Droits des enfants nés hors mariage, légalisation du mariage homosexuel, et reconnaissances des familles recomposées et des conjoints de fait : autant de preuves de l’éclatement des comportements amoureux et conjugaux des individus. Mener sa vie conjugale comme on le souhaite est-il vraiment laissé à la discrétion des Québécois et Québécoises ? Selon le droit de la famille, tout dépend du nombre de personnes impliquées dans la relation amoureuse.
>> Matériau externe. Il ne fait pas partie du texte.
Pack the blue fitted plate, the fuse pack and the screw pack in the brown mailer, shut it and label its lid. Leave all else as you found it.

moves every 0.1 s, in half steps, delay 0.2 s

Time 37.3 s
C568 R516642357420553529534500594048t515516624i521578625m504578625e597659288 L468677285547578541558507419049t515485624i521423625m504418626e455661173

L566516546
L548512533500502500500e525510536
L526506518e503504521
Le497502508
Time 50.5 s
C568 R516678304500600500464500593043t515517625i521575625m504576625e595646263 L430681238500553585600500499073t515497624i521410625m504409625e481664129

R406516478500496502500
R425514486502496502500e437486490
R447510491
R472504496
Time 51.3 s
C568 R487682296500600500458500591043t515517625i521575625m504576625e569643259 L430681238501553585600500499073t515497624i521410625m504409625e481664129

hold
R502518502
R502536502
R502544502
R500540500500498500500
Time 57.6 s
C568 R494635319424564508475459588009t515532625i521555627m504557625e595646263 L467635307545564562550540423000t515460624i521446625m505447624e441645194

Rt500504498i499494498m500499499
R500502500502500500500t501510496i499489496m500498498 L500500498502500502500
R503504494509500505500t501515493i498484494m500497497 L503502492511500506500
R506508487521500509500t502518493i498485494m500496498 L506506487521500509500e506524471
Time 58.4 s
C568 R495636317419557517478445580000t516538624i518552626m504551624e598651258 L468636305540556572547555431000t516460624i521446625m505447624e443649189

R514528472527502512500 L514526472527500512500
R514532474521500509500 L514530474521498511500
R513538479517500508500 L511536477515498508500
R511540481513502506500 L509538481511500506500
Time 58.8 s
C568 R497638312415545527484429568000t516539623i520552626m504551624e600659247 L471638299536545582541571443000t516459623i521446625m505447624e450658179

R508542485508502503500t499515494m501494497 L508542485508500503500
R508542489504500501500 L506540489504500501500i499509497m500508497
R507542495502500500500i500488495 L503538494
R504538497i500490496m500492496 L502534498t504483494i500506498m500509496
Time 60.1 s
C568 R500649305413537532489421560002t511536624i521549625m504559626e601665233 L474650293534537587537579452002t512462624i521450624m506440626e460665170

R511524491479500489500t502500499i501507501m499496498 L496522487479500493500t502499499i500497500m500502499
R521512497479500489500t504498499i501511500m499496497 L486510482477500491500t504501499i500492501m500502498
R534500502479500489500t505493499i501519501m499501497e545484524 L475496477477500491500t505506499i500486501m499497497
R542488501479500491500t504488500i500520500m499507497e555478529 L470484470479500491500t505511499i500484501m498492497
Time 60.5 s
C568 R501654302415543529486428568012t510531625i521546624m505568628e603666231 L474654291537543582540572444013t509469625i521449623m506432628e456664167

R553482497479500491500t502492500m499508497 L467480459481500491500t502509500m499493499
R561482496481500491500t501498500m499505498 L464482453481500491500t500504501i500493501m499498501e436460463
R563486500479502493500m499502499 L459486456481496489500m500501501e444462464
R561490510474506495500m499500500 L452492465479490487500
C’est le constat de Michaël Lessard, avocat et candidat au doctorat en droit à l’Université de Toronto, qui réfléchit à la façon dont le droit québécois favorise le « monoamour », soit la situation de deux partenaires sexuels, ou romantiques, ou qui cohabitent. Cette orientation privilégiée précarise les relations « polyamoureuses », soit, juridiquement, la situation de plus de deux partenaires. L’auteur constate en effet que l’on considère plus logiquement le monoamour comme la norme dans les relations amoureuses. Que ce soit le nombre limité de parents par enfant, la prestation de soins, les aides financières entre conjoints et conjointes, ou les fausses croyances, la justice québécoise actuelle ne semble pas reconnaitre certains droits des personnes en relation polyamoureuse.
Le polyamour, une question de qualité et non de quantité
Le polyamour, une question d’éthique ou de nombre de partenaires ? Entre ce que disent les personnes impliquées et la loi, il y a tout un monde ! Quelle est la définition la plus souhaitable ? D’après Michaël Lessard, c’est celle qui se rapproche le plus de la manière dont les personnes polyamoureuses se reconnaissent elles-mêmes, et qui place donc les sentiments et les principes éthiques et moraux au premier plan. Les milieux polyamoureux valorisent, d’abord et avant tout, le consentement, la transparence et la liberté entre les partenaires. L’auteur s’appuie sur la définition de l’Office québécois de la langue française qui considère le polyamour comme une «[p]ratique consistant à entretenir plusieurs relations amoureuses à la fois avec le consentement des personnes concernées.»
Le pas de deux de la conjugalité et de la parentalité
Le droit des familles : coincé entre tradition et volonté de définir numériquement la conjugalité et la parentalité ? C’est le moins que l’on puisse dire ! Mais cette perception restreinte fait surtout état d’un vide juridique concernant certaines structures conjugales. La dualité est une règle juridique: « conjoint.e » repose sur « deux partenaires », le mariage est ainsi l’union de deux personnes, et l’union civile, celle de deux personnes en couple qui font vie commune. Enfin, seuls deux parents peuvent détenir l’autorité parentale d’un enfant. Bref, les relations monoamoureuses ont définitivement le gros bout du bâton…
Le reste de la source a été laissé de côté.